What is the best serverless approach for metadata extraction?

For most use cases, an event-driven approach works best. Configure your storage bucket to trigger a function on file upload, extract metadata in the function, and store results in a database. Use Lambda layers for binary tools like ExifTool and FFprobe. For high-throughput scenarios, add an SQS queue between S3 and Lambda to buffer events and control concurrency.

What are the size limits for AWS Lambda layers?

Each Lambda layer can be up to 50 MB compressed (ZIP file). The total unzipped size of all layers attached to a function cannot exceed 250 MB. For metadata extraction, an ExifTool layer typically uses 15 to 25 MB and an FFprobe layer uses about 30 MB, fitting well within these limits.

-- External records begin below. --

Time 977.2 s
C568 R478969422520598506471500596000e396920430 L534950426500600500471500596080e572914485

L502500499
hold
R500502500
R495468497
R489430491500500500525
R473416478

How do I handle large files in Lambda metadata extraction?

For video and audio files, use pre-signed S3 URLs with FFprobe instead of downloading the entire file. FFprobe reads only header metadata, so it processes even multi-gigabyte files in under a second. For other large files, Lambda supports up to 10 GB of ephemeral storage in /tmp, configurable in your function settings.

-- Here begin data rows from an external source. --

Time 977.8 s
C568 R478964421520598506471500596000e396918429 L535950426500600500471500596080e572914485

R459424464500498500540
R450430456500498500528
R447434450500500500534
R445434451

Can serverless functions process thousands of files concurrently?

Yes. AWS Lambda scales automatically up to your account's concurrency limit (default 1,000, can be increased to tens of thousands). Each file upload triggers an independent function instance. For batch processing, you can use S3 Batch Operations or Step Functions to orchestrate extraction across large file sets with built-in retry logic.

Run Metadata Extraction with AWS Lambda and Cloud Functions

Why Serverless Fits Metadata Extraction: metadata extraction serverless cloud functions aws lambda

Metadata extraction is bursty by nature. You might process zero files for hours, then receive a batch upload of 5,000 images from a photographer or a dump of 10,000 PDFs from a migration project. Traditional server-based approaches force you to choose between paying for idle capacity or accepting slow processing during spikes.

Serverless functions solve this by running extraction code only when files arrive. AWS Lambda and Google Cloud Functions both spin up instances automatically, process the file, and shut down. You pay per invocation and per millisecond of compute, nothing else.

The economics make sense for metadata work specifically because most extraction jobs are short-lived. FFprobe reads only the header bytes of a media file to pull codec, resolution, and duration data. In benchmarks from the AWS Compute Blog, analyzing a 793 MB video file took between 186 and 816 milliseconds and consumed under 150 MB of memory. ExifTool parses EXIF, IPTC, and XMP tags from images in a similar timeframe. These are exactly the kinds of workloads serverless was designed for: brief, stateless, and parallelizable.

AWS Lambda currently supports up to 10,240 MB (10 GB) of memory and a maximum execution timeout of 15 minutes per invocation. For metadata extraction, you will rarely need more than 512 MB of memory or 30 seconds of runtime. The 15-minute ceiling exists as a safety net for unusually large or complex files, but typical extraction jobs finish in under a second.

The tradeoff is cold starts. The first invocation after a period of inactivity takes longer because Lambda needs to initialize your function and load any layers. For metadata extraction, cold starts typically add 1 to 3 seconds. If that latency matters for your workflow, you can use provisioned concurrency to keep instances warm, though this adds cost.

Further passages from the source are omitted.